Tenant verification widely ignored in metropolis
The residents and the police of the country's sprawling metropolis remain oblivious of implementing the know-your-tenant law making the city vulnerable to the movement of suspected terrorists.
The Sindh Information of Temporary Residents Act, 2015, requires that people should inform the local police station when taking in new tenants, officials told Express.
The verification of tenant for shop, house, apartment or room is mandatory under the Act, so as to keep check on the movement of terrorists. The same law was applied to the appointment of domestic workers, janitors, gardeners, and drivers.
However, despite the directives of the home ministry, police and the citizens alike committing criminal negligence in implementation of the Act which could cause great distress to hundreds of innocent citizens.
For a few months, this notification was implemented in most areas in which the police allegedly earned Rs2,000 per verification. The precinct officials charged Rs1,000 each from the landlord and the tenant for verification. This notification has since been trashed like any other and now there are only a few landlords who strictly follow this law whereas most estate agents, landlords, tenants, and even the police have stopped paying attention to this law.
The Sindh government has also introduced an application for online verification for tenants and household help. Now that the incidents of terrorism in the country are on the rise again, law enforcement agencies and citizens should become active before any tragedy occurs.

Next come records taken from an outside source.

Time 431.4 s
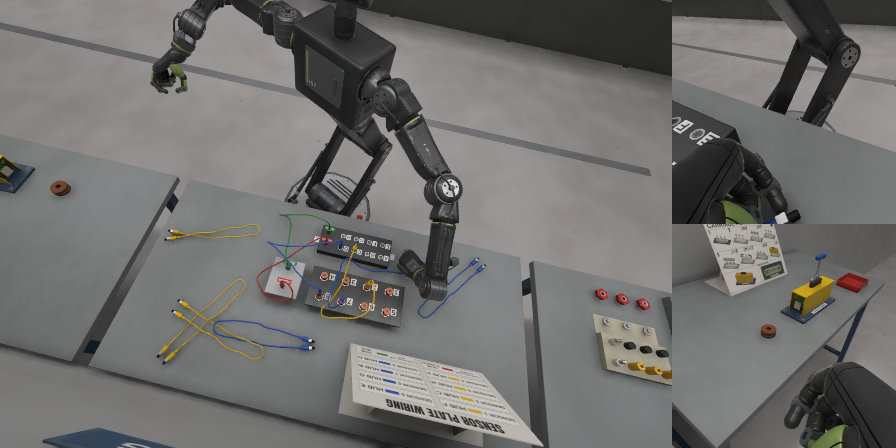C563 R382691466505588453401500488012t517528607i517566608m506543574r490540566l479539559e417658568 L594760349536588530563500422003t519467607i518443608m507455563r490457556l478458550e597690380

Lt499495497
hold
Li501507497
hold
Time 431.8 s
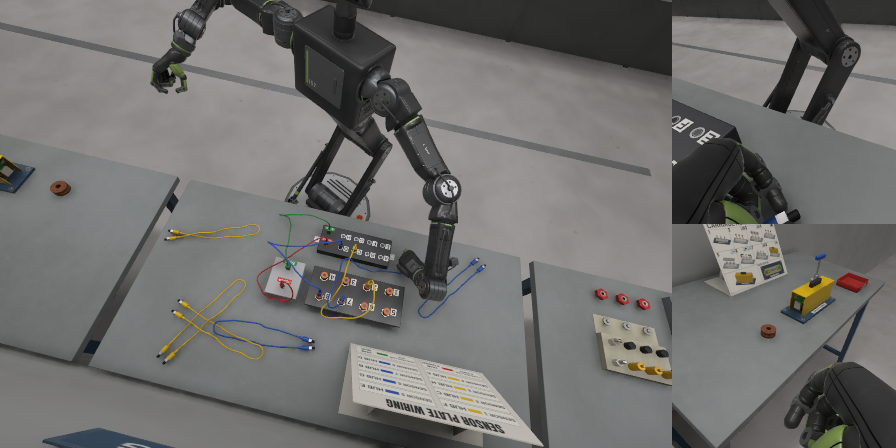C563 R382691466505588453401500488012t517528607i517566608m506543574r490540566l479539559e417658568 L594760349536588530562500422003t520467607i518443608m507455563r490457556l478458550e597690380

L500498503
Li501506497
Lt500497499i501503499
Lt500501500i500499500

As per police officials, millions of unidentified people have come and settled in most parts of Karachi in the last four years, but citizens are so preoccupied with economic problems that no one pays attention to whether there is a new tenant or landlord in their neighborhood and which city of Pakistan they belong to.

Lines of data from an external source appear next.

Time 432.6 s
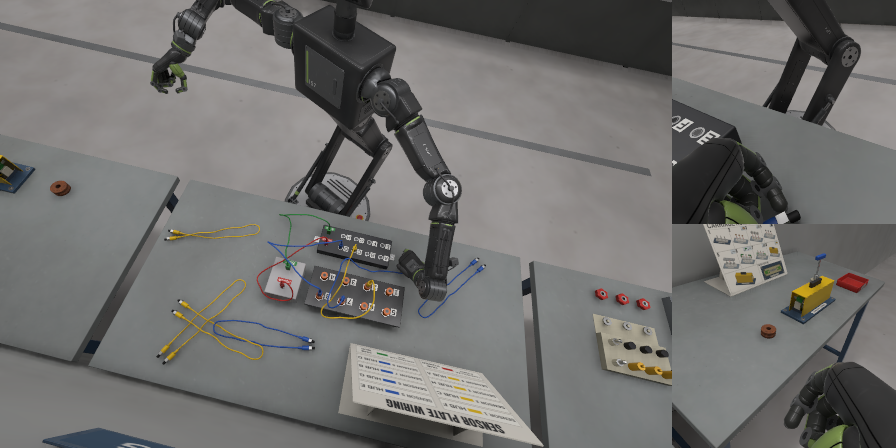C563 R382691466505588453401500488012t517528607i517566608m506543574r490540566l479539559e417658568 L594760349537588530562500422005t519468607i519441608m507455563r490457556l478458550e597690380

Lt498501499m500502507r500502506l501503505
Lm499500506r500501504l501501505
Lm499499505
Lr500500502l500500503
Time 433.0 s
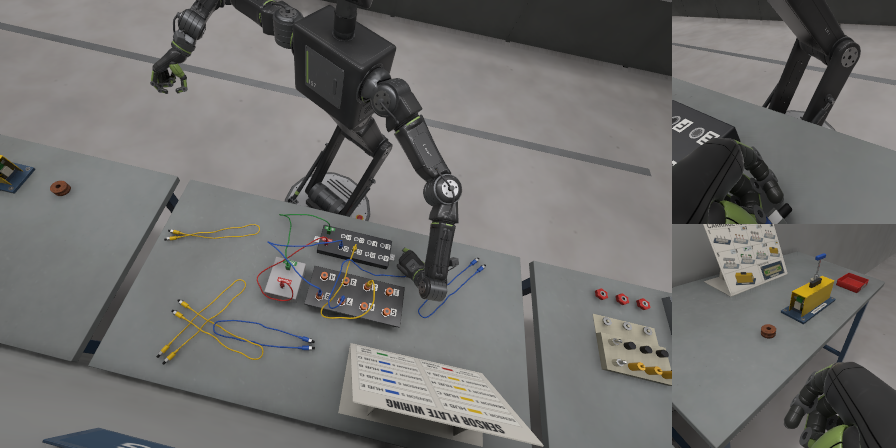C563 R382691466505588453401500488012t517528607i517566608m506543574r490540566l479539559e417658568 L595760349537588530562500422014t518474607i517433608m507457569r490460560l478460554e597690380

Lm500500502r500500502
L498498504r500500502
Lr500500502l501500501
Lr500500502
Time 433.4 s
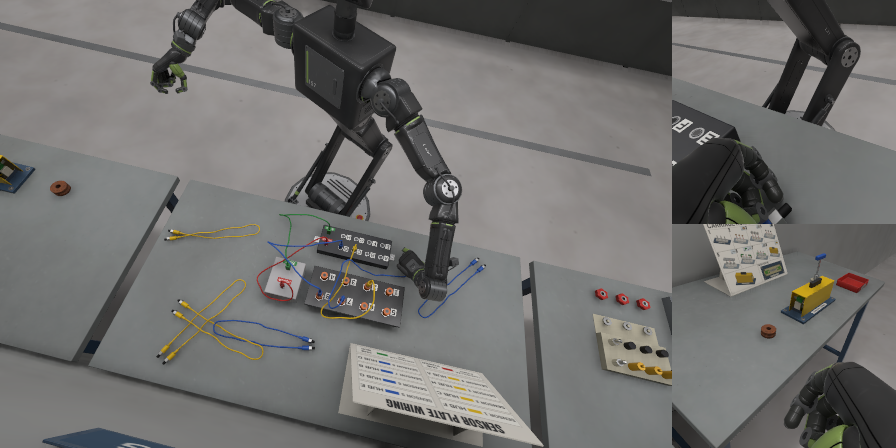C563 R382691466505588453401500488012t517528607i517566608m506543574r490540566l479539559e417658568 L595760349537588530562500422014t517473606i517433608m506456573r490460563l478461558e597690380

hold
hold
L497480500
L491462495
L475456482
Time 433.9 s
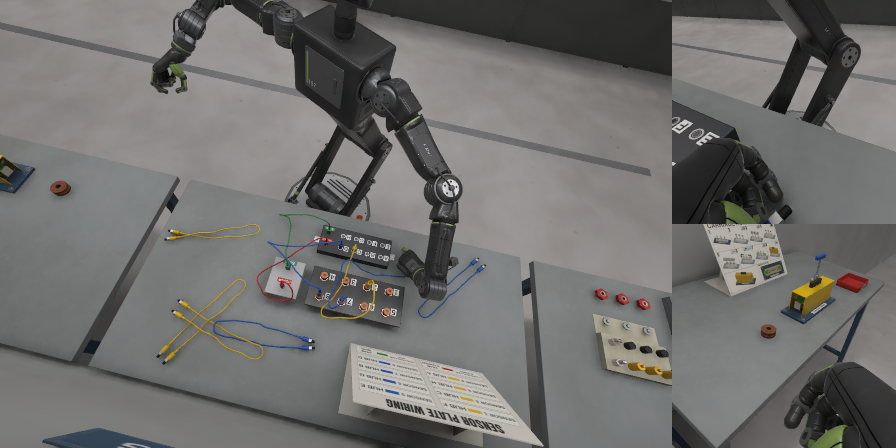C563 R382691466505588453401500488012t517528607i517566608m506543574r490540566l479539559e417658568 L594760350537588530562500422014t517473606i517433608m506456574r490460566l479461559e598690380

The police, already low on numbers and overloaded with security duties, are also not paying attention to these problems. There are hundreds of aliens who have made foothold in various markets by allegedly bribing the police.
Officials said that no one will raise an eyebrow if a stranger from any part of the country, or the neighbouring countries was driving an auto-rickshaw, or any other loading vehicle in the markets or any other places, no one is going to ask you where you came from, who you are and what's your source of income.
If this system and other such illegal activities are not immediately controlled or addressed, it will be difficult to stop the increasing incidents of street crime and robbery.
Published in The Express Tribune, March 8th, 2022.